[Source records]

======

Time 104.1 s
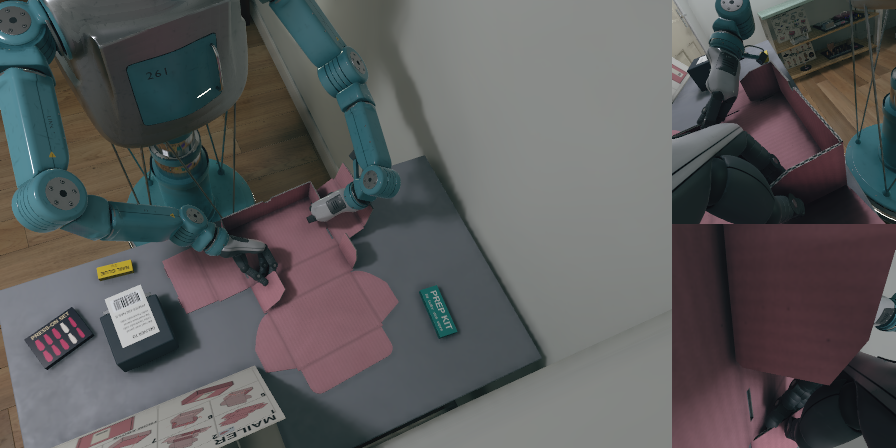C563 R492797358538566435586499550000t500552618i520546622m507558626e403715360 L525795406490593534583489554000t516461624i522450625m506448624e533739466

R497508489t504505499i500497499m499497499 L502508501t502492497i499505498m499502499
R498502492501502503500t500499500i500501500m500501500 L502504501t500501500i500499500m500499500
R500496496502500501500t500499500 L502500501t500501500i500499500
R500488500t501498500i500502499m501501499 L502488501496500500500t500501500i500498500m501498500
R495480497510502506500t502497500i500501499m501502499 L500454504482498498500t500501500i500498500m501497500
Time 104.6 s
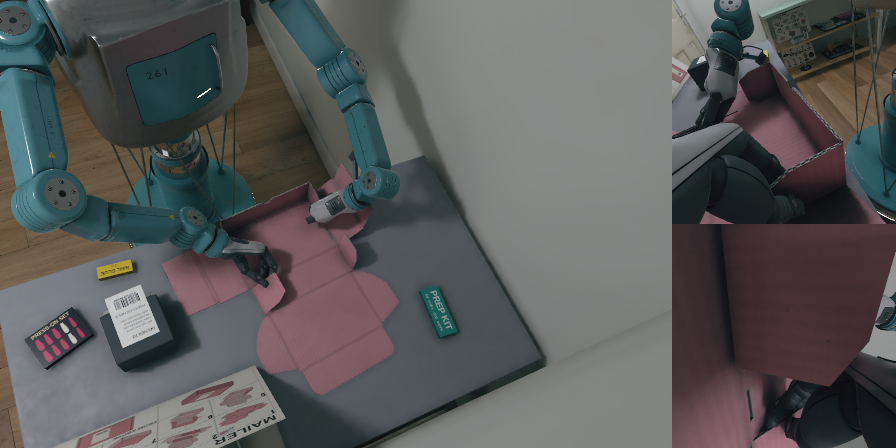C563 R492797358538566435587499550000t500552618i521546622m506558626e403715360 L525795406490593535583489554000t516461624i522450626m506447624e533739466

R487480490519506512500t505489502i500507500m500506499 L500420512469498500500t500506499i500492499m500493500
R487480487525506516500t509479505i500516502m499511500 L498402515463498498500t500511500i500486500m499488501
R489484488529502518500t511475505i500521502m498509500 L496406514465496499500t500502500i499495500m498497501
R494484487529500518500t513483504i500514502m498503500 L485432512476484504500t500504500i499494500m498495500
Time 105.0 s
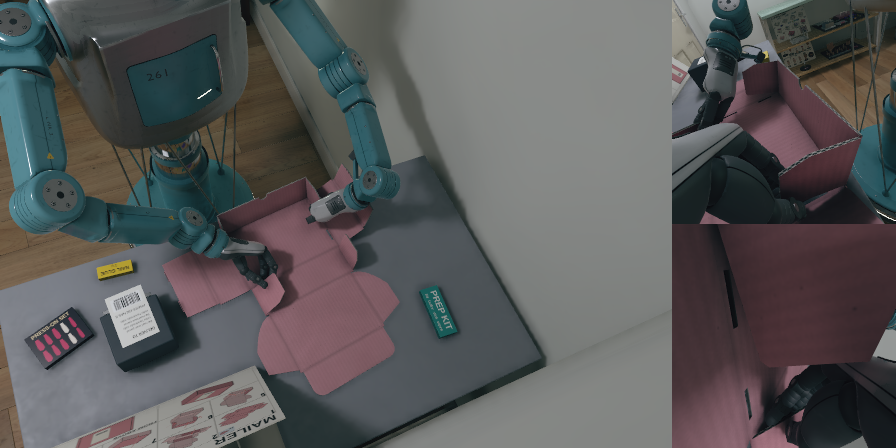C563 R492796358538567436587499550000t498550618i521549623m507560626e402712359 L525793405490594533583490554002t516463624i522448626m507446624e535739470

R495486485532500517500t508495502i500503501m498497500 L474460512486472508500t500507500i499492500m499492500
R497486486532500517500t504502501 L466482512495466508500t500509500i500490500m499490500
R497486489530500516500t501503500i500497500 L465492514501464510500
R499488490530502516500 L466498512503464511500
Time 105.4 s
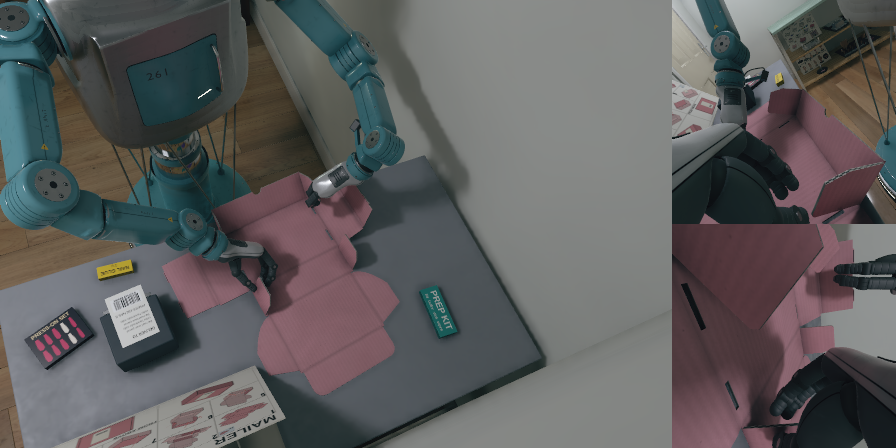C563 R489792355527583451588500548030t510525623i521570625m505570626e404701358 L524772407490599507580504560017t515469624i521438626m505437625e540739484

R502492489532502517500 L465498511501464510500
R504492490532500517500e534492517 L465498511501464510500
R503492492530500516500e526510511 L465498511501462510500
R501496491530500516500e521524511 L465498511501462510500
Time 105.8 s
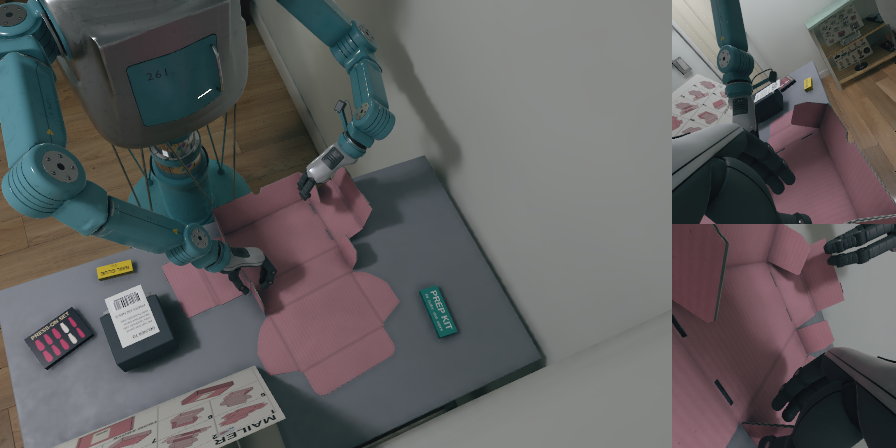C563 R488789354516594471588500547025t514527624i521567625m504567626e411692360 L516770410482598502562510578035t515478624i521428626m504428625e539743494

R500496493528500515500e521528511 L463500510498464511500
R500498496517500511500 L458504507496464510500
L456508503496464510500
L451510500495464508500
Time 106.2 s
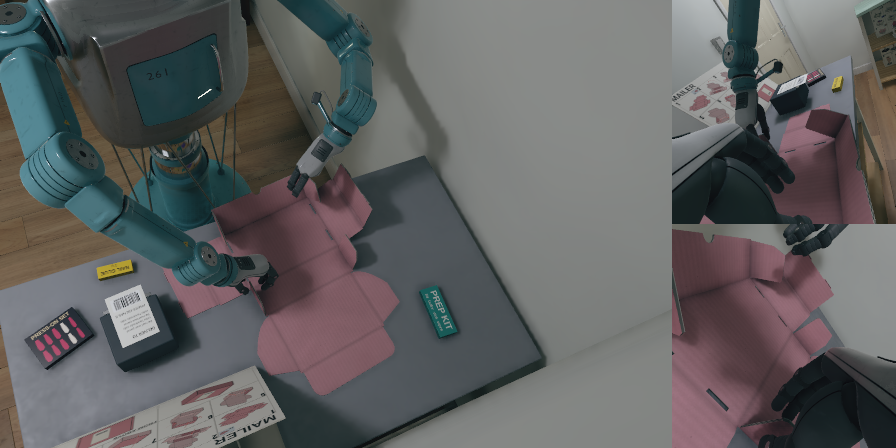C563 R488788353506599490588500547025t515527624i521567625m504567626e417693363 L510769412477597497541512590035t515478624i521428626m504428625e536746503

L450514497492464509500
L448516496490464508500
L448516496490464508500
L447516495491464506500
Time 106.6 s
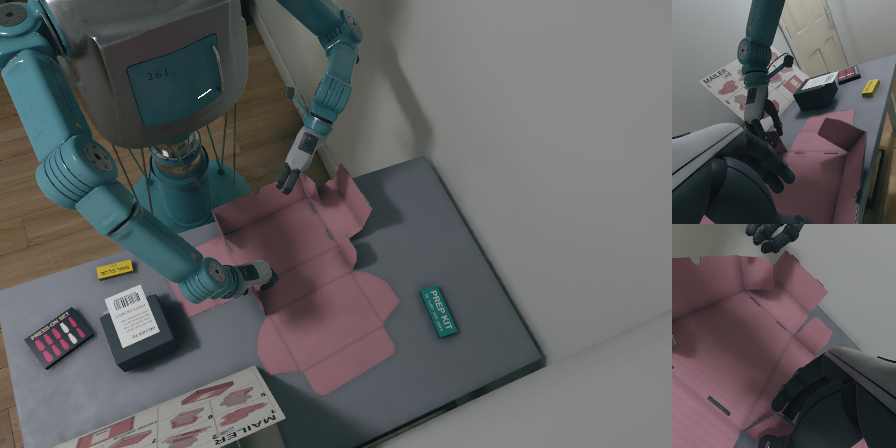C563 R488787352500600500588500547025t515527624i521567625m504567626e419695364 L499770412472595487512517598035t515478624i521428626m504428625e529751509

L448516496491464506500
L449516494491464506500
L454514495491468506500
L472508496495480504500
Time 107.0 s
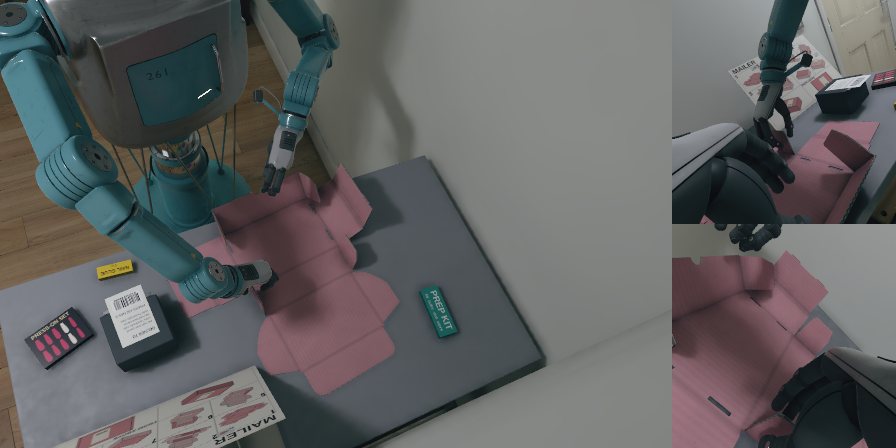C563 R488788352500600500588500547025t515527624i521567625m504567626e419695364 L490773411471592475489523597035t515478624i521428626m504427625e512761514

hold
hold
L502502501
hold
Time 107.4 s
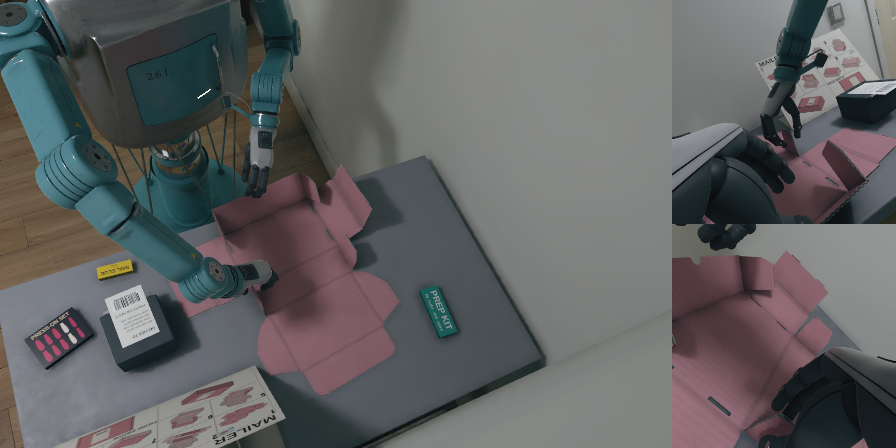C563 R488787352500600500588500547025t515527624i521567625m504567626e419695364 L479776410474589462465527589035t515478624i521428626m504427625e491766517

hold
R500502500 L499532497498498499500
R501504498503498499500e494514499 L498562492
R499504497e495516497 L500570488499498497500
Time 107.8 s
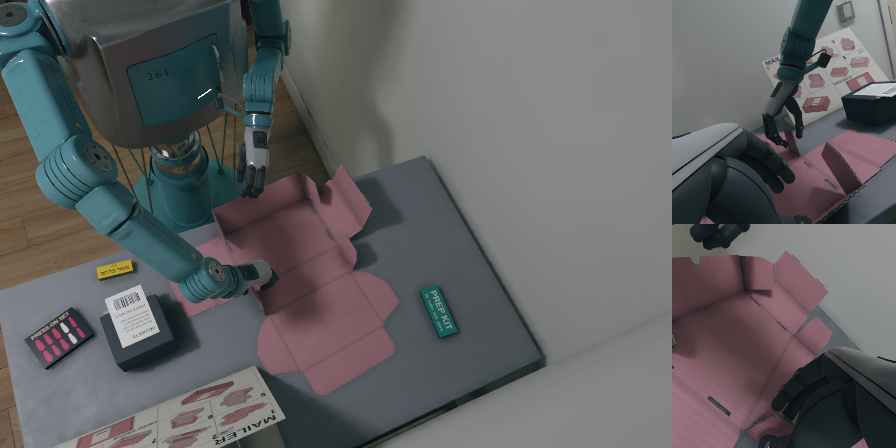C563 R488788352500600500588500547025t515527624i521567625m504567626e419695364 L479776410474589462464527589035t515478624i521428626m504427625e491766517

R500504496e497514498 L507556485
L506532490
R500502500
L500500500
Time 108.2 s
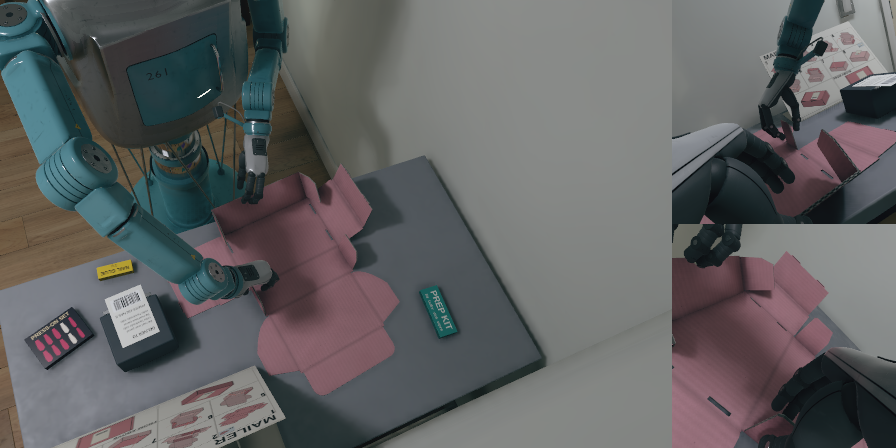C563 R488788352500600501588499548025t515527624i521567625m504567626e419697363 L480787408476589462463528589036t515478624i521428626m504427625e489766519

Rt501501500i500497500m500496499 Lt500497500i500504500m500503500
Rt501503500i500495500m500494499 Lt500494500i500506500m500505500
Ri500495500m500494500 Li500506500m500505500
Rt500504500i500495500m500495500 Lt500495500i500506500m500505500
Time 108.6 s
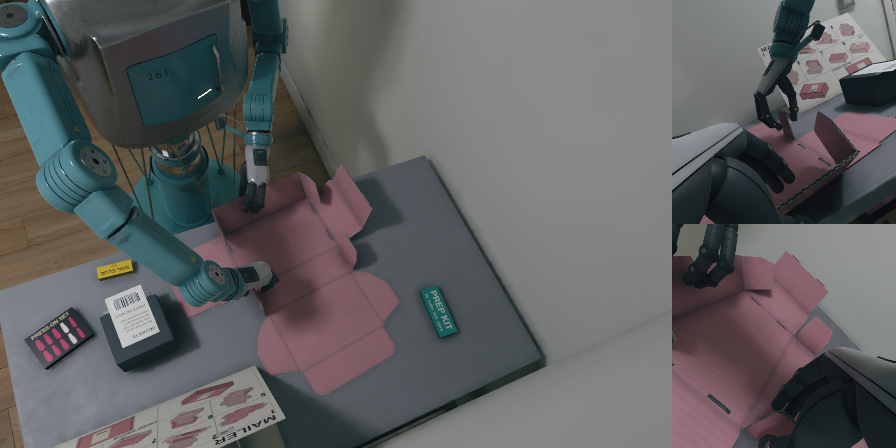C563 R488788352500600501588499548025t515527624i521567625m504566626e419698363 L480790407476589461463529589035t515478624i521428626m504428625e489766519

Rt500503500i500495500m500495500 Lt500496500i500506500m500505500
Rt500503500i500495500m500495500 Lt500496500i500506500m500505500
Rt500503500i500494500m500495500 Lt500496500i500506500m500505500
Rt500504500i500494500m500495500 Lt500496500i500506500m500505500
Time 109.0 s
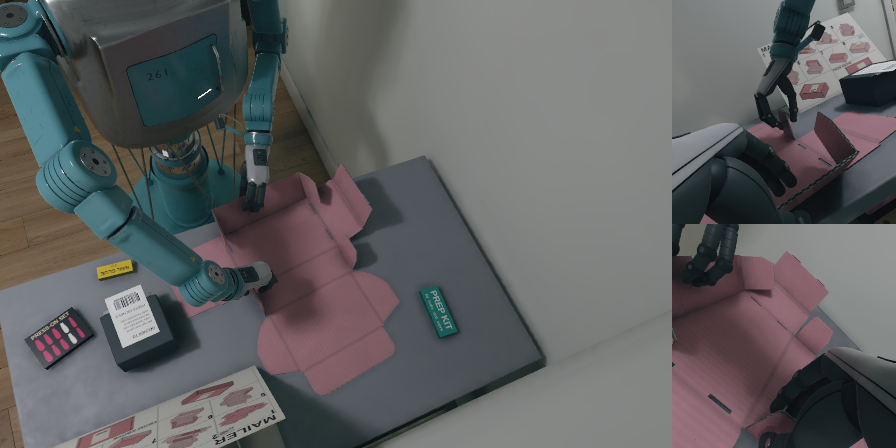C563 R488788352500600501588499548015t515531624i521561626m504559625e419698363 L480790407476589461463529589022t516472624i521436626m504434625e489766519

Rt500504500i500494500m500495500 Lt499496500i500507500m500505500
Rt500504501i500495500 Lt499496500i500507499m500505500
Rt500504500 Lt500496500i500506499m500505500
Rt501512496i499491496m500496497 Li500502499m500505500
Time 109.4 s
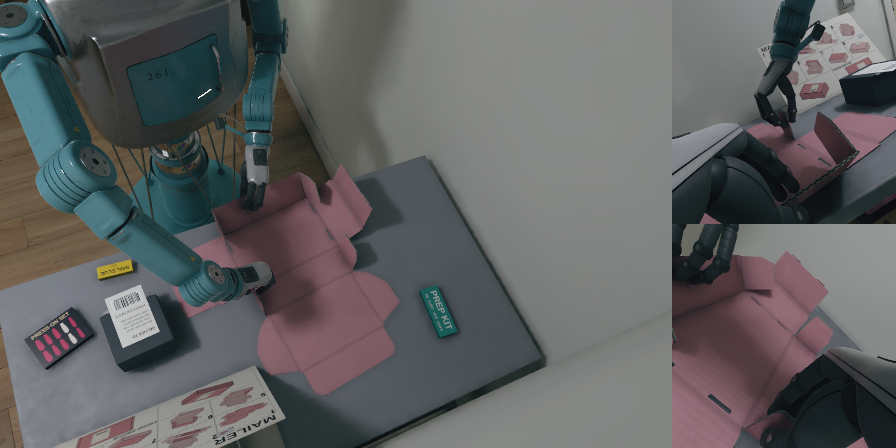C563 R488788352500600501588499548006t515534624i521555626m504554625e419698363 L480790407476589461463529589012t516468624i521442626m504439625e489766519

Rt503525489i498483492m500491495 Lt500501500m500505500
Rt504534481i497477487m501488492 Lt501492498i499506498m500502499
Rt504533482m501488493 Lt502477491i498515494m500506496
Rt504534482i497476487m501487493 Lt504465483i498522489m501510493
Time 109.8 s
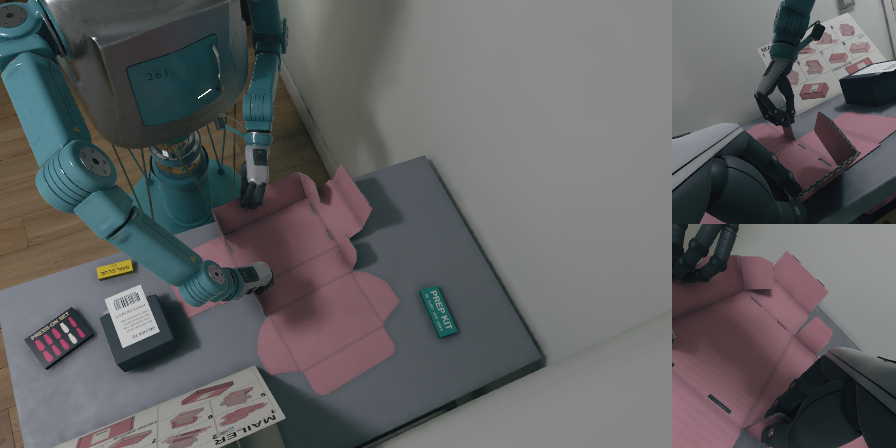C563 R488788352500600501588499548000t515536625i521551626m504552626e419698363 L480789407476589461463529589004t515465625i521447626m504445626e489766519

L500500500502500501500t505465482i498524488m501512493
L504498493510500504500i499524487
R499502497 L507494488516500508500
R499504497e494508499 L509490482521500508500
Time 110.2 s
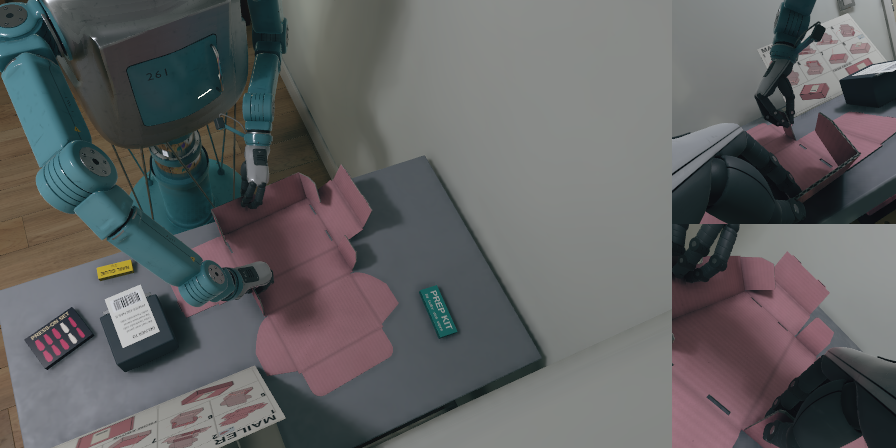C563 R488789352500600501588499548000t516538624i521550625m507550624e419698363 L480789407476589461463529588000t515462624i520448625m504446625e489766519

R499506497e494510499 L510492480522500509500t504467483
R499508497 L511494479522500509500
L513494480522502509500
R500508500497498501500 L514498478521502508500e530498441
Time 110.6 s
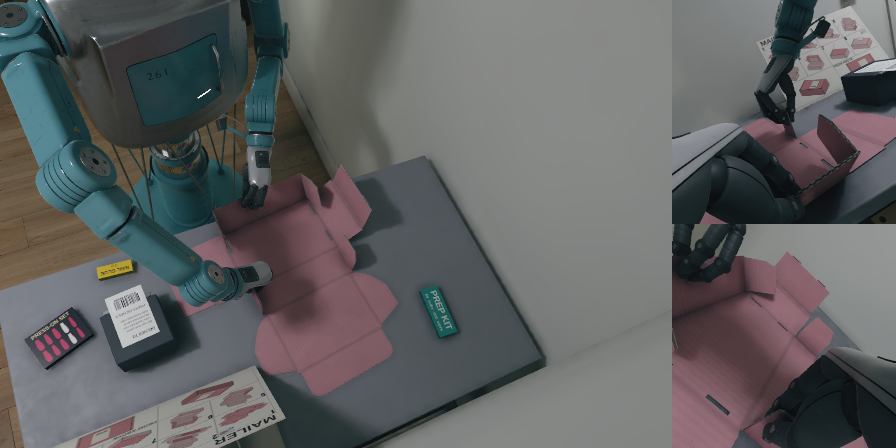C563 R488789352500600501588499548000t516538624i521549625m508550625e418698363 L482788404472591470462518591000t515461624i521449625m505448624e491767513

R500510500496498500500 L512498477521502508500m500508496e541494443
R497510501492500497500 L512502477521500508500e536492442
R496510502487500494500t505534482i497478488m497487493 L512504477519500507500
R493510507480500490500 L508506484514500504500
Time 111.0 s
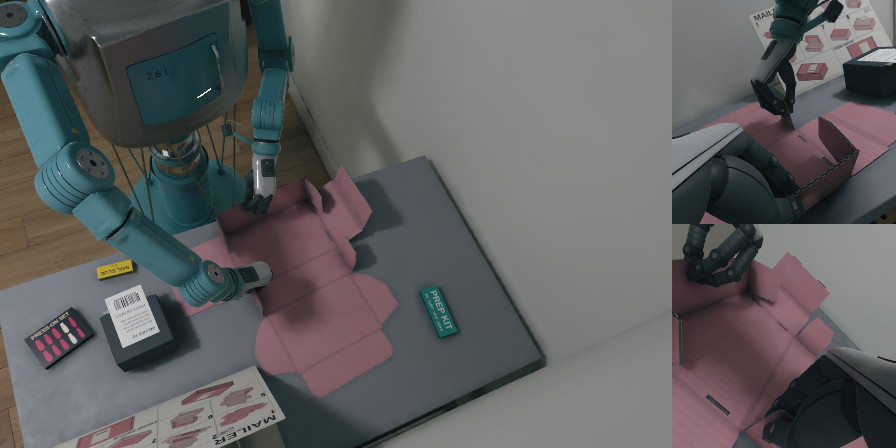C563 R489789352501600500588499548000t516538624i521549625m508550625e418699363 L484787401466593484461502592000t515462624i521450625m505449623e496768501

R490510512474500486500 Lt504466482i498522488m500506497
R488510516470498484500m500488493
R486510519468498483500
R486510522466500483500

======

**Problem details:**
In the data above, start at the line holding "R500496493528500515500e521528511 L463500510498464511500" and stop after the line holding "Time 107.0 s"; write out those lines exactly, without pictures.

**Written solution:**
R500496493528500515500e521528511 L463500510498464511500
R500498496517500511500 L458504507496464510500
L456508503496464510500
L451510500495464508500
Time 106.2 s
C563 R488788353506599490588500547025t515527624i521567625m504567626e417693363 L510769412477597497541512590035t515478624i521428626m504428625e536746503

L450514497492464509500
L448516496490464508500
L448516496490464508500
L447516495491464506500
Time 106.6 s
C563 R488787352500600500588500547025t515527624i521567625m504567626e419695364 L499770412472595487512517598035t515478624i521428626m504428625e529751509

L448516496491464506500
L449516494491464506500
L454514495491468506500
L472508496495480504500
Time 107.0 s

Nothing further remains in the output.